Deanna Moran (right) swims with her daughter, Clara, at the Burlington Community Pool Tuesday afternoon. (Photo by Jennifer Eisenbart)

Deanna Moran (right) swims with her daughter, Clara, at the Burlington Community Pool Tuesday afternoon. (Photo by Jennifer Eisenbart)

By Jennifer Eisenbart

Editor

With warm temperatures and sunny days, attendance has been up at the Burlington Community Pool.

But while the current pool is seeing an uptick in numbers this year, the first phase of a study by Ayres Associates shows the current pool – built in the 1960s – has outlived its usefulness.

“What Phase 1 told us was that there was not one thing worth saving with this pool,” Pool Board member Scott Hoffman explained for the City of Burlington Common Council Tuesday night.

The question moving forward now is this: will the community support a referendum that would allow a new swimming pool to be built?

With the first phase of the study completed, the council listened to a presentation outlining what was discovered in Phase 1, which was a study of the pool and the surrounding area at Devor Park.

That study, in short, said the current pool structures – which includes the main pool, wading pool and baby pool – are at or near the end of their lifespans, with numerous cracks and filtration issues and pumps that are heavily corroded.

In addition, the pool heater was termed “barely operational” and in need of replacement, according to the study.

There are also issues with the pool enclosure, which houses the bathrooms, changing rooms and showers, as well as the fencing, the parking lot and even the playground equipment.

A checklist of those items included power lines traveling over the playground, lack of ADA-compliant access in various areas, a poor layout for the parking, and lack of privacy in the showers.

In short, the study showed that a remodel of the current pool is not worth the time – or the money.

The next step with Ayres is Phase 2, which will develop potential designs for a new pool. While the Common Council raised some concerns about too large an expense, it appeared the city was still aiming for about a $3.5 million price – roughly the cost of the new facility at Sunset Park in Elkhorn.

Plans will be reviewed at a joint Pool Board-City Council workshop on July 19, with tentative plans of revealing options to the public at the annual pool party fundraiser at the end of August.

The hope is to educate the public between then and a potential Nov. 8 referendum, which would coincide with the presidential election and likely draw a large number of voters.

Among the items listed on what Hoffman called a “Christmas list,” were a lazy river, inflatables, slides, kiddie pools, lap swimming lanes, elevated structures that allow for climbing and slides, shade structures (another element lacking at the current pool).

But while a new structure is the goal, a business plan to effectively run the pool and cover costs each year is also a part of Phase 2. Aldermen Tom Preusker and Jon Schultz both said the business plan would be critical in selling the pool to the public and ensuring a future for the pool.

Schultz added that the timeline to get through Phase 2 and educate the public before a potential referendum in November is tight – maybe too tight.

“What I care about is that it’s viable one year from now, five years from now, 10 years from now,” Schultz said.

City Administrator Carina Walters said she understood the concerns, and that a business plan would be completed and brought back to the council before the end of the summer.

If the timeline couldn’t be met, she added, the referendum would “have to be pushed off.”

While there is general excitement for a new pool, there are also some realities that must be considered, Schultz said.
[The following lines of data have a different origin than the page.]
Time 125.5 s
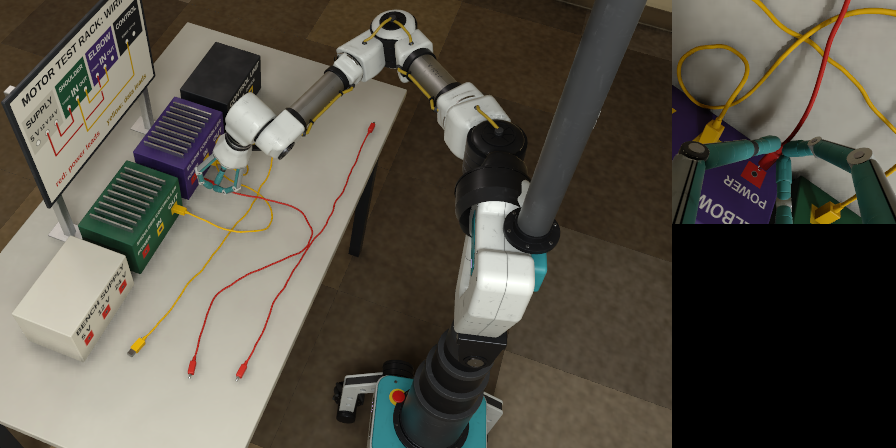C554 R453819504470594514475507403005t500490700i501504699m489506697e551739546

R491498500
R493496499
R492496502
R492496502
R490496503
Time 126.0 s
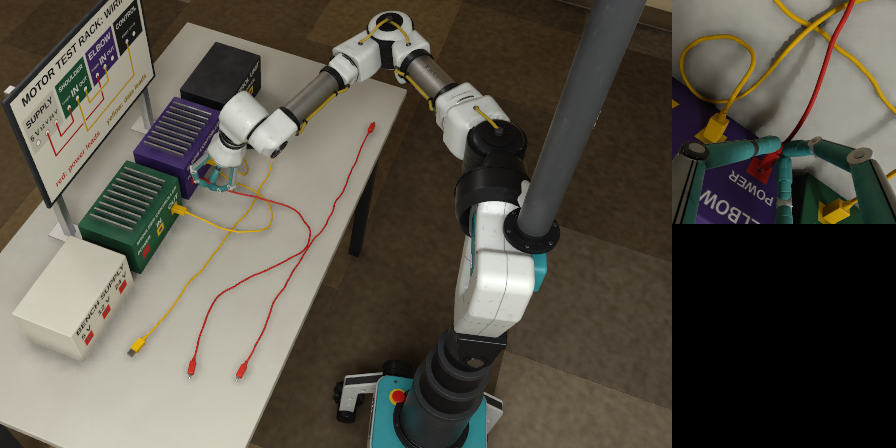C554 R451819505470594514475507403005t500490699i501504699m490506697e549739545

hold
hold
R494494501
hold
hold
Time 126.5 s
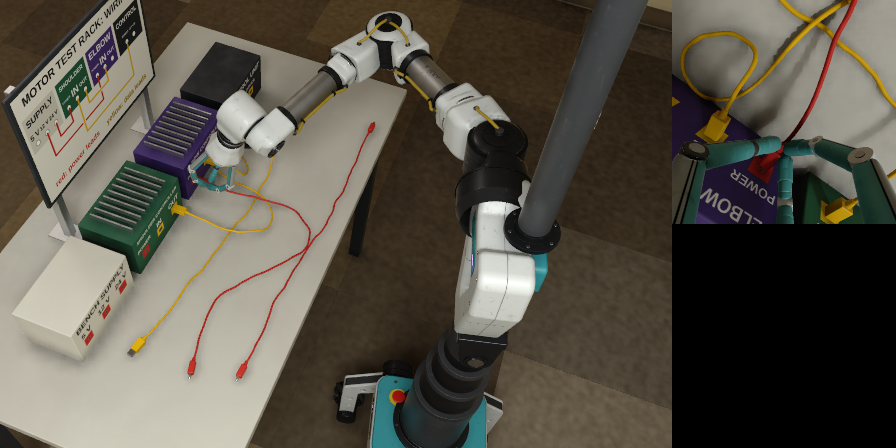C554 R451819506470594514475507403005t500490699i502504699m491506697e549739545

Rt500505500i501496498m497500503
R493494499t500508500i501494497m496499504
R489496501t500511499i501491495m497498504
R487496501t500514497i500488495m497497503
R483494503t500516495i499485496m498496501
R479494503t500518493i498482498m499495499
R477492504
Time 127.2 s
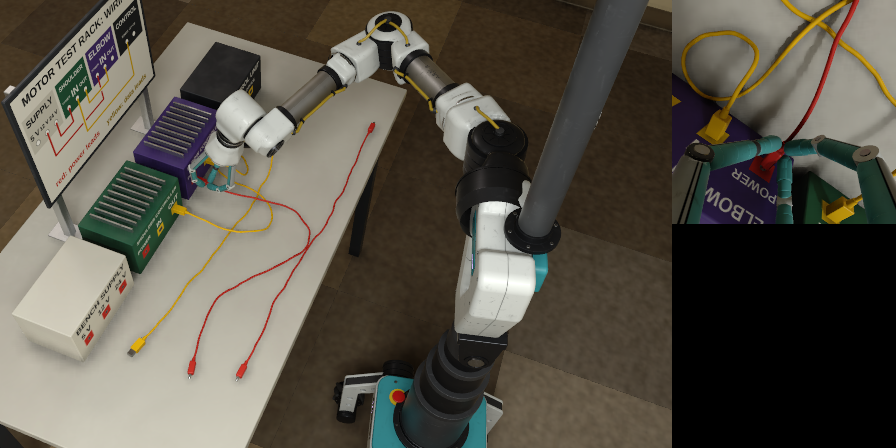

A $3.5 million facility would, at last estimate, put about $48 on the average property tax bill.

On top of that, Schultz said, people would be expected to pay for memberships.

“I’m really concerned there’s a whole class of people who won’t be able to use this pool,” Schultz said. He said the city should look at the idea of “free use” pool time, while others suggested pool “scholarships” to cover memberships for those who couldn’t afford them.
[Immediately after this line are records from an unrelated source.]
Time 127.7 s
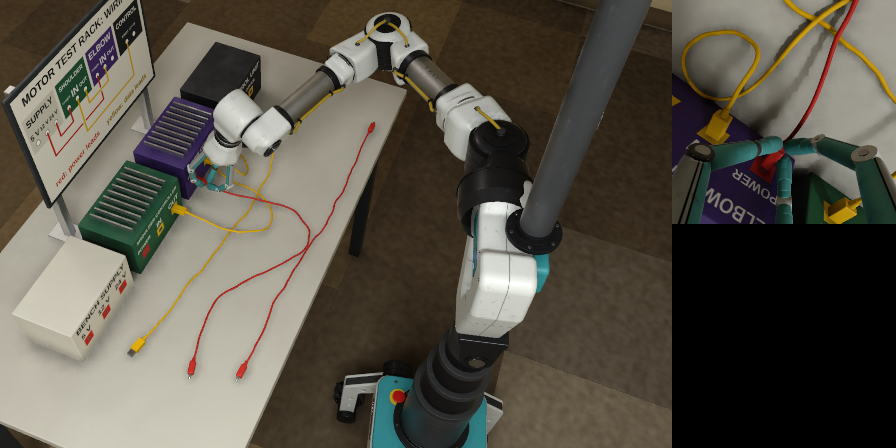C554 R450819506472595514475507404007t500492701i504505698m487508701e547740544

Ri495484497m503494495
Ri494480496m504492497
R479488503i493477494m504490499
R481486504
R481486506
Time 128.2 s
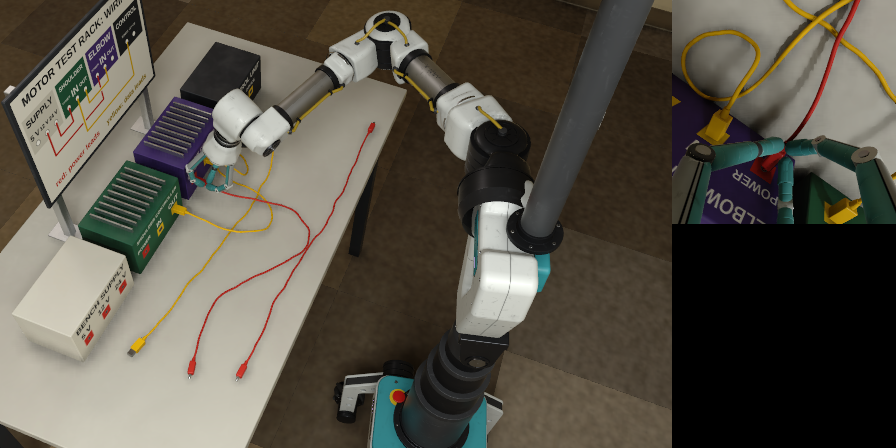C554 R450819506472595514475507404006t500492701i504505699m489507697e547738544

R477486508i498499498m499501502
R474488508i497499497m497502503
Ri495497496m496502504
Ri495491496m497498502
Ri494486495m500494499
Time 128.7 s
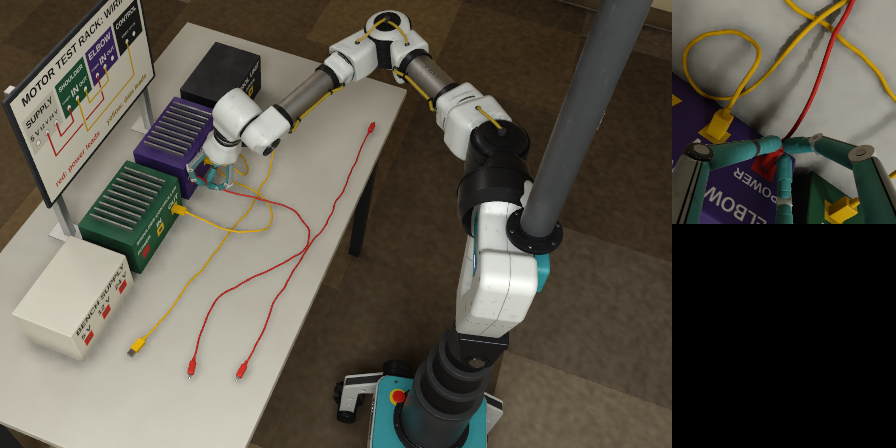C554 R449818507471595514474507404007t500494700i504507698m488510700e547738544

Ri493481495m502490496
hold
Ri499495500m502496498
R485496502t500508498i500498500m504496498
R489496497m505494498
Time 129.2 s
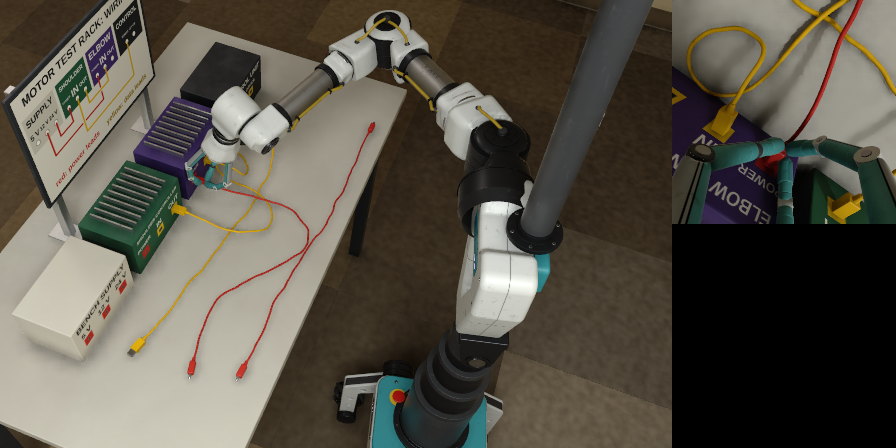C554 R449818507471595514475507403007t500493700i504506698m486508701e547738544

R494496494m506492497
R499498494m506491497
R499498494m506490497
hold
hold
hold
After more than an hour of discussion, Alderman Ed Johnson suggested moving on to the next topic on the agenda.

“We’ve beat the hell out of this subject tonight,” he said.

 

Pool board

Hoffman also announced during the discussion that, after a discussion with an attorney, that the Pool Board has been restructured.
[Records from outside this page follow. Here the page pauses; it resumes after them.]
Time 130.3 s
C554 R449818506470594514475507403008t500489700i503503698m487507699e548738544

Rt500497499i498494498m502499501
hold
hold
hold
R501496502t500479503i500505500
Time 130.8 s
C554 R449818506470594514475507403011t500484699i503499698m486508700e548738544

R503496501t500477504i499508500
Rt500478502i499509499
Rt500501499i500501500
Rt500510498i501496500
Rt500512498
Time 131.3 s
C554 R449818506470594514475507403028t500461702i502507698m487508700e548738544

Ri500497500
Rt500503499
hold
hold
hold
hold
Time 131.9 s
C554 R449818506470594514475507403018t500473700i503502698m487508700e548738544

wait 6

Originally comprised of four members from each of four services clubs – Jaycees, Kiwanis, Lions and Rotary – the board had been down to about six regular attendees last year.

A lawyer for the 501C non-profit that runs the pool suggested a nine-person board – one member from each of the four services clubs an appointee from the Wagner Foundation, a Mayor-appointed Common Council member (who is currently Alderman Bob Grandi), plus three at-large members.

Joe Mangelsdorf (Jaycees), Bob Prailes (Kiwanis), Jerry Robertson (Lions) and Hoffman (Rotary) are representing the service clubs. At-large members are Ed Nadolski and Darrell Eisenhardt – both former service club reps – along with Jeanne Otter.

The Wagner Foundation is represented by Marcy Essman.